Dopo il felice incipit del corso di ottobre 2025, il progetto formativo ideato da UAMI ha continuato il suo cammino con il secondo appuntamento, svoltosi nei giorni 13 e 14 dicembre 2025 presso l’hotel Kursaal, a conferma dell’entusiasmo e della partecipazione attiva di tutti i giovani coinvolti. Anche questa tappa si è rivelata un’occasione preziosa di crescita, approfondimento e condivisione, contribuendo a rafforzare il clima di dialogo e amicizia nato fin dal primo incontro.

PRIMO GIORNO
Nel corso della prima giornata dell’incontro, grazie alla conduzione del professore Indrit Lita, sono stati affrontati due argomenti fondamentali per la vita del credente: “la fede e l’uomo” e “la preghiera è vita”.
Nel primo momento si è riflettuto sulla condizione dell’uomo, sospeso tra il materialismo e la dimensione spirituale della fede. È emerso come, nel corso dei secoli, l’uomo sia stato spesso valutato sulla base di parametri troppo superficiali, che finiscono per sviare, nel tempo, il cammino verso il senso della propria vita.
La seconda parte della mattinata ha posto al centro la preghiera, intesa non solo come un atto di devozione, ma come il fondamento della vita del musulmano. Proprio perché rappresenta il senso della nostra vita, la preghiera è stata presentata come la base su cui costruire il proprio modo di essere e orientare, ogni giorno, le proprie scelte.

SECONDO GIORNO
Nel corso della seconda giornata dell’incontro, il contenuto del libro precedentemente proposto, Shkenca e Besimit (La scienza della fede) di Abdul-Yaxhid Ez-Zedani, è stato approfondito direttamente dai ragazzi partecipanti, attraverso le loro esposizioni e riflessioni personali sui vari passaggi. Il libro, che propone una lettura razionale dei pilastri della fede, ha guidato il confronto sul rapporto tra scienza e religione e su come l’osservazione della realtà e delle leggi che governano la natura possa rafforzare una fede consapevole.

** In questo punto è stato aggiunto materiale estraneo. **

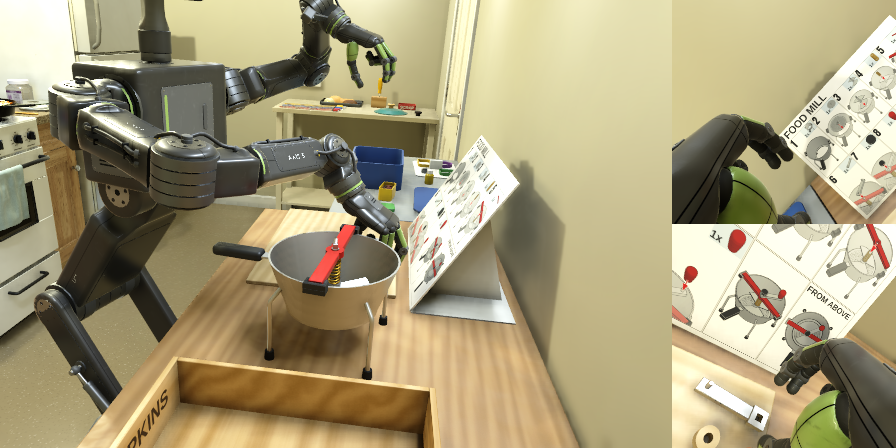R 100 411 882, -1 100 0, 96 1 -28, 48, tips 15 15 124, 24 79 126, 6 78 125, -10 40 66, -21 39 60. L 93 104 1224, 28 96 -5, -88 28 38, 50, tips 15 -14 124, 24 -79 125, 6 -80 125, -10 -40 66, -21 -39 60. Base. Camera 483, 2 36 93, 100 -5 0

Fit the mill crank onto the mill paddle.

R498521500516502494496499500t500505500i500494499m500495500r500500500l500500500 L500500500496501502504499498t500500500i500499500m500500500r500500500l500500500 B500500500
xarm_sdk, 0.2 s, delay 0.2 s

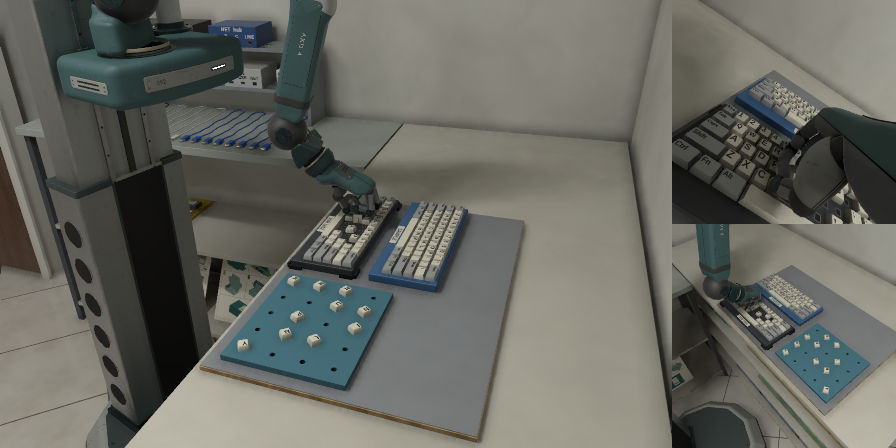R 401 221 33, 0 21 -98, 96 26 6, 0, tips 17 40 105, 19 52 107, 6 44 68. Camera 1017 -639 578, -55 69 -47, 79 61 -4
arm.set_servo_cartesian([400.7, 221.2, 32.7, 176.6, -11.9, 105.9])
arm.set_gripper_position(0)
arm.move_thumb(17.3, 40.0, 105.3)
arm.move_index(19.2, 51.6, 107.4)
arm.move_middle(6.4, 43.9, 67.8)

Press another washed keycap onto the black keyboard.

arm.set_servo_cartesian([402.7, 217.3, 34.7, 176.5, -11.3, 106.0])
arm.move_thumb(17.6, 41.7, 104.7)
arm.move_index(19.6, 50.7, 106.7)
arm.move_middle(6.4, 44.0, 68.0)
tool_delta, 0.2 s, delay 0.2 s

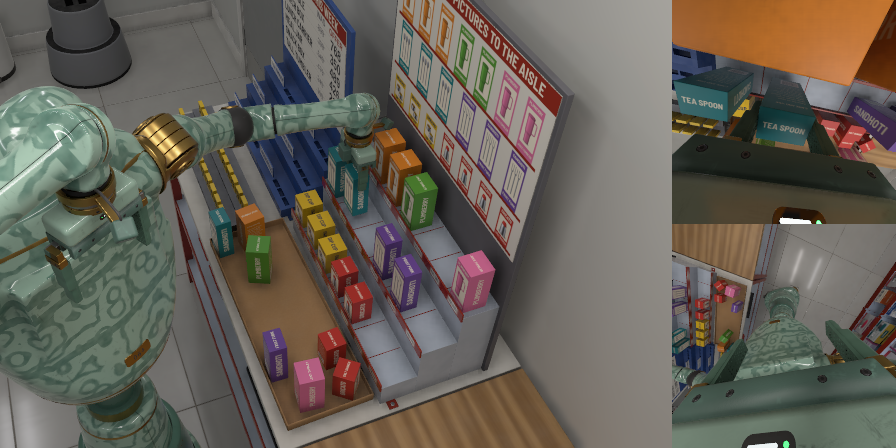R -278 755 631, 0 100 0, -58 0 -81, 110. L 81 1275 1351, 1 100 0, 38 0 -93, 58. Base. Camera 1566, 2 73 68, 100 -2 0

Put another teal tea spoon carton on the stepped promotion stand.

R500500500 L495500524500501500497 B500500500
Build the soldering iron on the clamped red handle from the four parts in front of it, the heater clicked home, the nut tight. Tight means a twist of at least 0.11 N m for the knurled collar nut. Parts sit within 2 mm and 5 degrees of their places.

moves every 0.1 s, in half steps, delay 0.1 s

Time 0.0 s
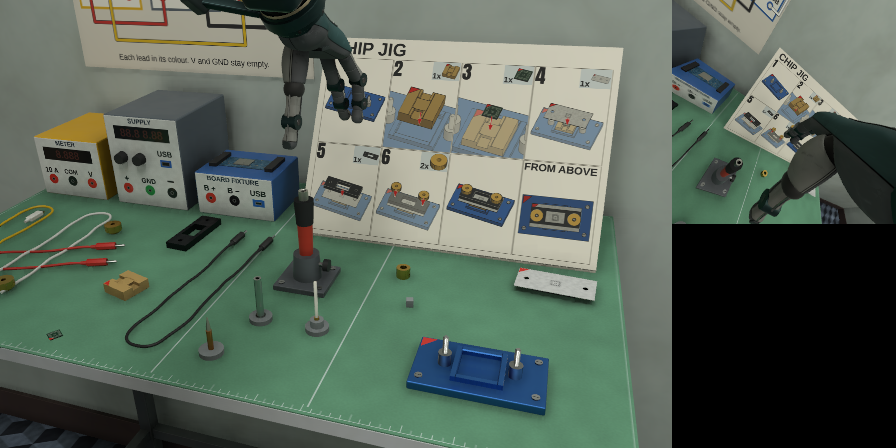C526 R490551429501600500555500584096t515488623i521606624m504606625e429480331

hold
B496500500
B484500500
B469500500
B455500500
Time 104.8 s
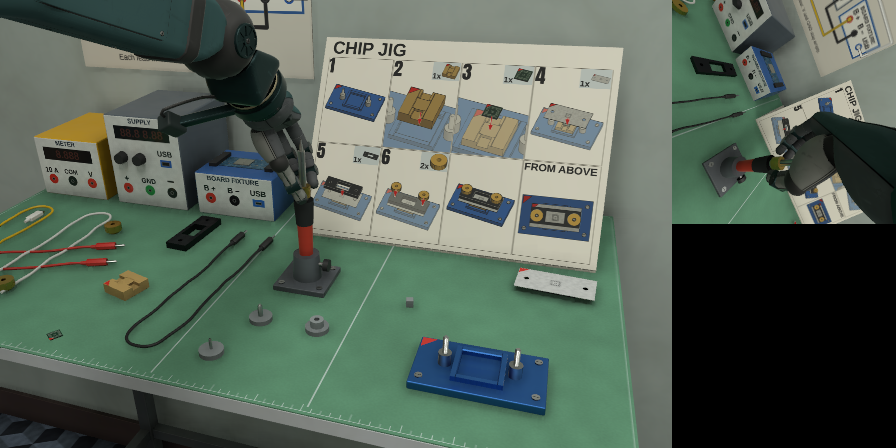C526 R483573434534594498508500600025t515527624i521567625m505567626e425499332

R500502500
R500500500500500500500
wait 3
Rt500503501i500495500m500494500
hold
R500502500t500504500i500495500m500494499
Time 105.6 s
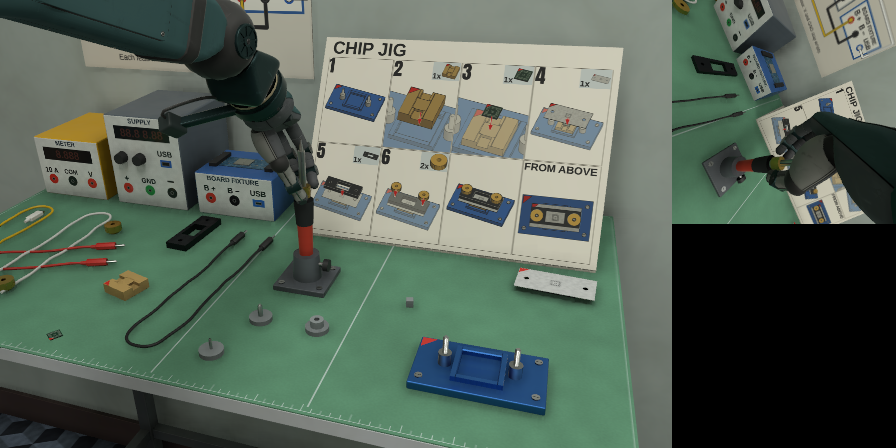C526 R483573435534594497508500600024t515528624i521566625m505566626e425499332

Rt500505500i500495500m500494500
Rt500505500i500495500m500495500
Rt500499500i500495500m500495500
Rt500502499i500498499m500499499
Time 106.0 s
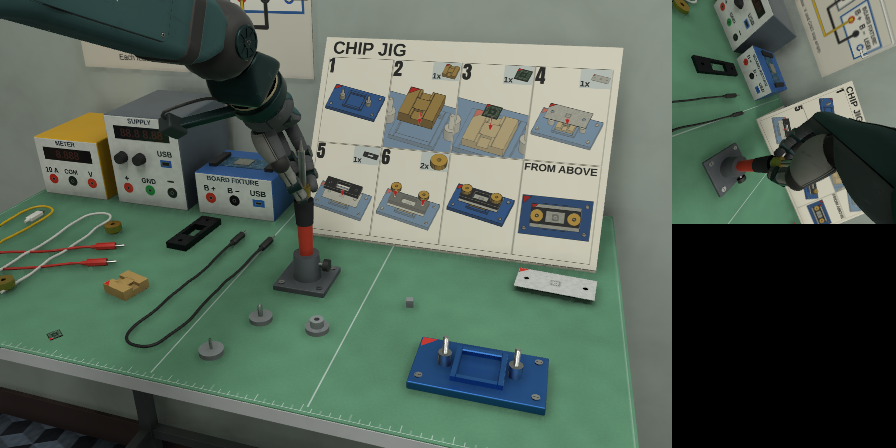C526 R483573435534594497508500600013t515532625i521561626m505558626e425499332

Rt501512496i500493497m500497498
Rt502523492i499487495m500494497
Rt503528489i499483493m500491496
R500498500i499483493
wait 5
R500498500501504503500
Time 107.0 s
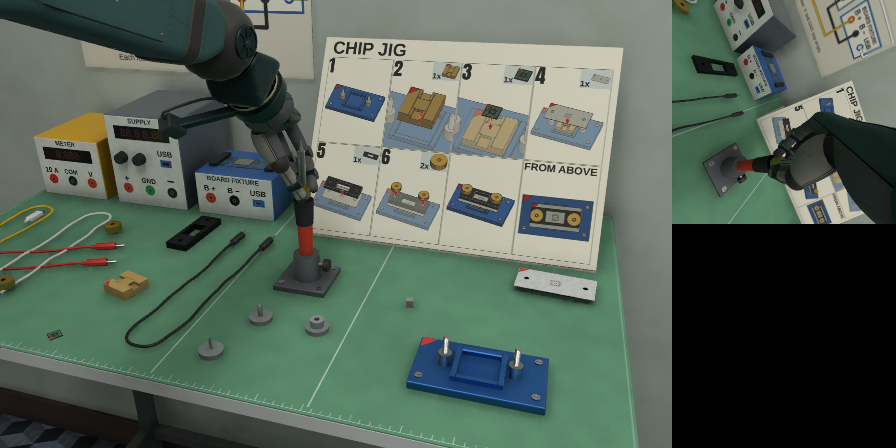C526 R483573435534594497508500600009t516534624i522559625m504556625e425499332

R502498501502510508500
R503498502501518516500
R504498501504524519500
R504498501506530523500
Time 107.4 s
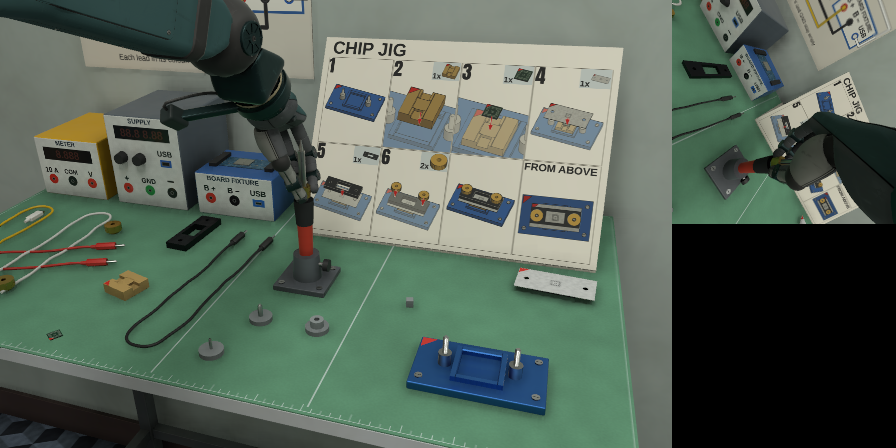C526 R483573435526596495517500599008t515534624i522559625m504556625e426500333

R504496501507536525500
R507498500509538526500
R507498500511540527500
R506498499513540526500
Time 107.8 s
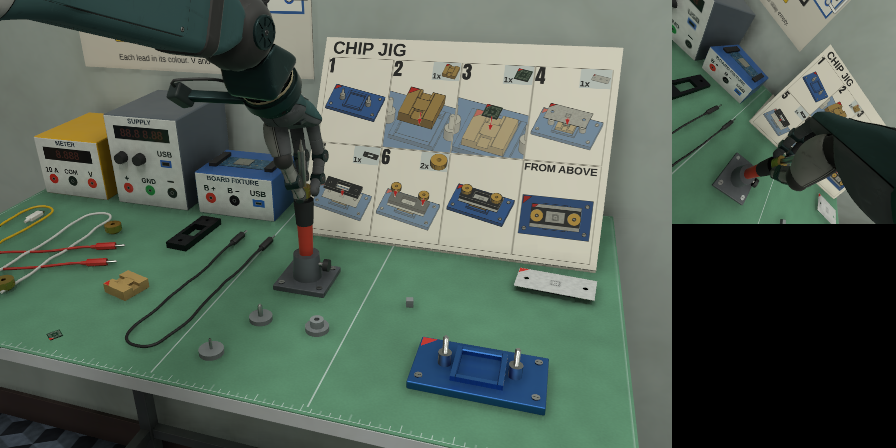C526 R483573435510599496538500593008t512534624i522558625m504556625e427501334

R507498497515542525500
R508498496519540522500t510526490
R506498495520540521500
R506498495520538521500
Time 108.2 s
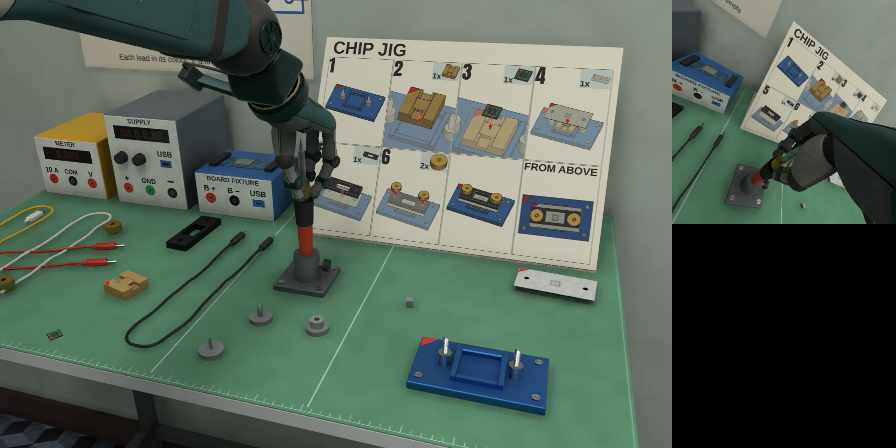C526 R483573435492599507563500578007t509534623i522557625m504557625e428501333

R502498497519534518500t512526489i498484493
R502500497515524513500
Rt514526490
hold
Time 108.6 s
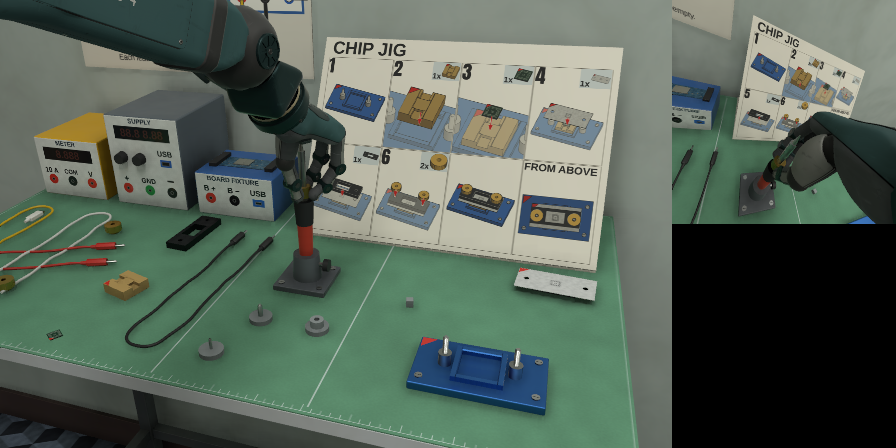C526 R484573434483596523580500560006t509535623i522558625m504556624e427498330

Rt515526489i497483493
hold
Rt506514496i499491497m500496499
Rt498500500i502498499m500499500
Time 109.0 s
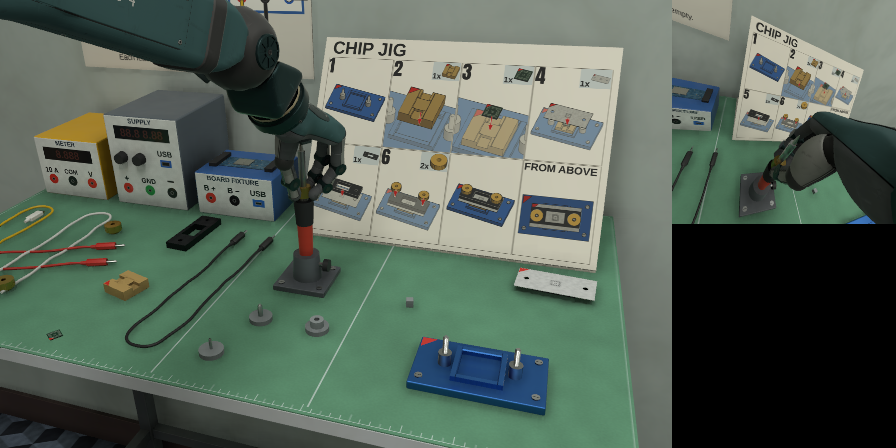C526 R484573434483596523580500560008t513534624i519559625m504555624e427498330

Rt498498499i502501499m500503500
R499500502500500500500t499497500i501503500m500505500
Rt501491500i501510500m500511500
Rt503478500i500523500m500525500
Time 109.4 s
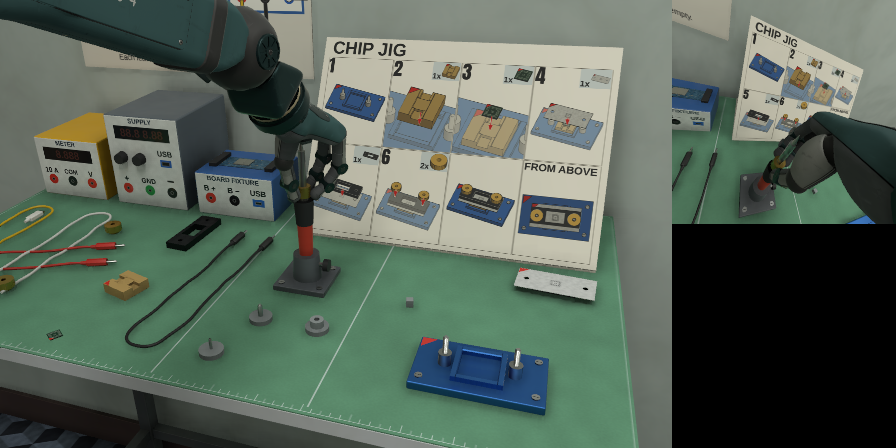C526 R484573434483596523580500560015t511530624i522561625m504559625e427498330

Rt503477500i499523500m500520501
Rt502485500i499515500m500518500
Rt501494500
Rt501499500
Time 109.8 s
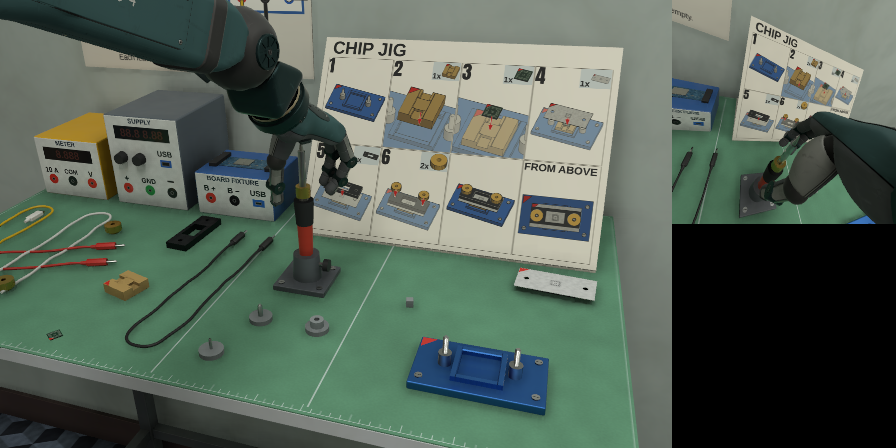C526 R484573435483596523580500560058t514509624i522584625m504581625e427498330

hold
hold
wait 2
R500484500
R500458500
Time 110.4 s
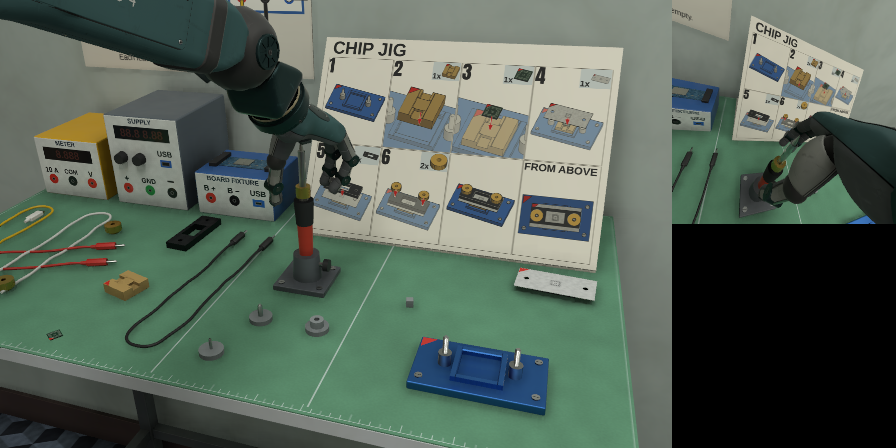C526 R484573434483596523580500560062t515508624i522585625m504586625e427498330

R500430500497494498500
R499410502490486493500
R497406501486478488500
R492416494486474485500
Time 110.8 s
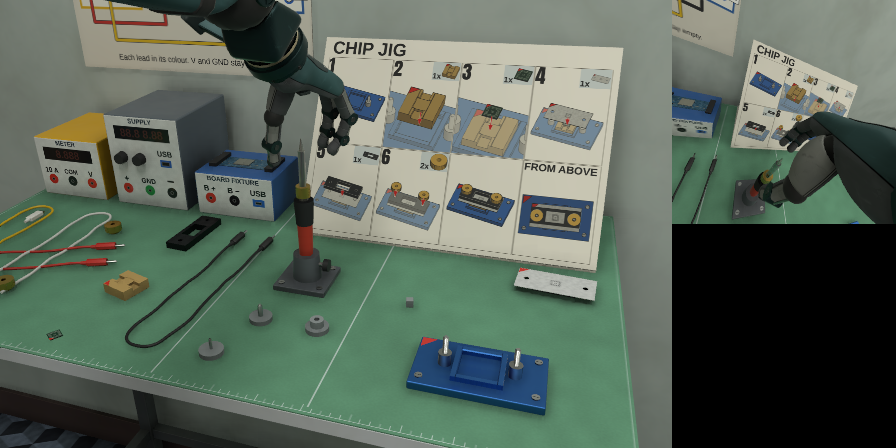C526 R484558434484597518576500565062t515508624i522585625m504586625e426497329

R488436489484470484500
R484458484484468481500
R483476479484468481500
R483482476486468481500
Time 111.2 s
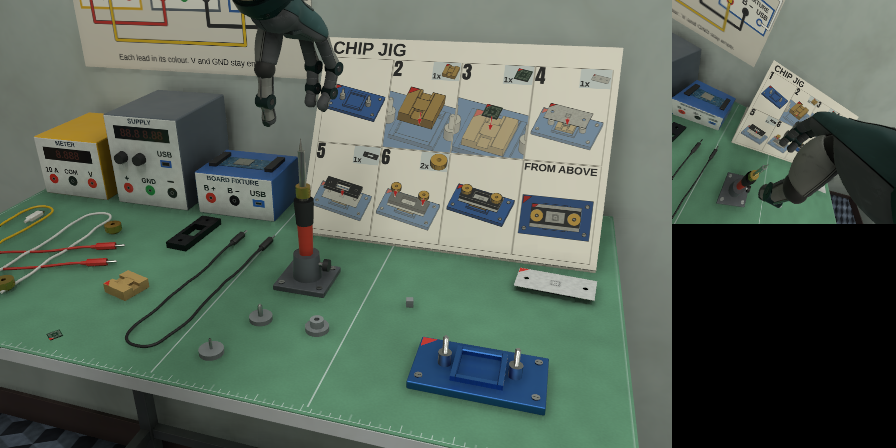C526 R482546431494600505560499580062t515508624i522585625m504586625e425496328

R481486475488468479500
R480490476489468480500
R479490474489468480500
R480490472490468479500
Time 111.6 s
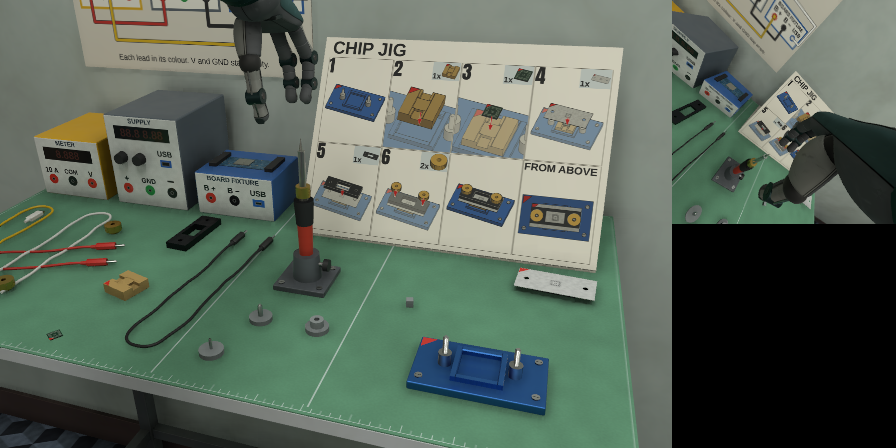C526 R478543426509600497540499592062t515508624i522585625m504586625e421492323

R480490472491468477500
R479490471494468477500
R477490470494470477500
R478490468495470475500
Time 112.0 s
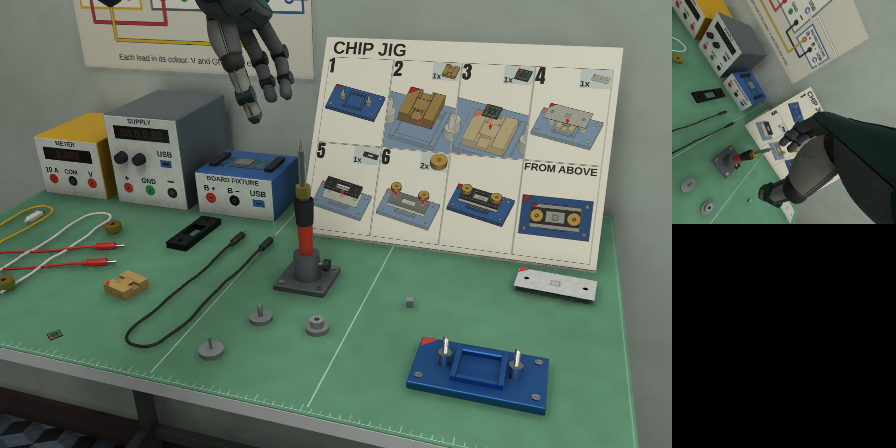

Nel corso dei vari interventi è emerso con chiarezza il cuore del messaggio contenuto nel libro: scienza e fede non sono in contrapposizione, ma complementari, poiché la scienza descrive i fatti mentre la fede ne spiega il senso e la finalità. Il tutto è stato accompagnato dall’attenta conduzione del professore Sabaudin Jashari, che dopo ogni intervento ha chiarito e approfondito i passaggi più delicati, garantendo profondità e coerenza all’itinerario di studio.
A venire…
Questo incontro ha permesso ai ragazzi di crescere non solo a livello personale, ma anche all’interno del gruppo. Si stanno infatti creando solide amicizie, fatte di confronto, rispetto e condivisione della fede, che aiutano a rafforzare il legame con la nostra religione. Grazie a momenti come questo, ogni studente può approfondire la propria dimensione spirituale in un clima di collaborazione e apertura. Nei prossimi incontri, tra cui quello dedicato al libro Fikhu Sira di Muhamed Gazali, continueremo a scoprire insieme i contenuti della nostra tradizione con l’aiuto di persone esperte, rafforzando sempre di più sia la conoscenza sia lo spirito di gruppo.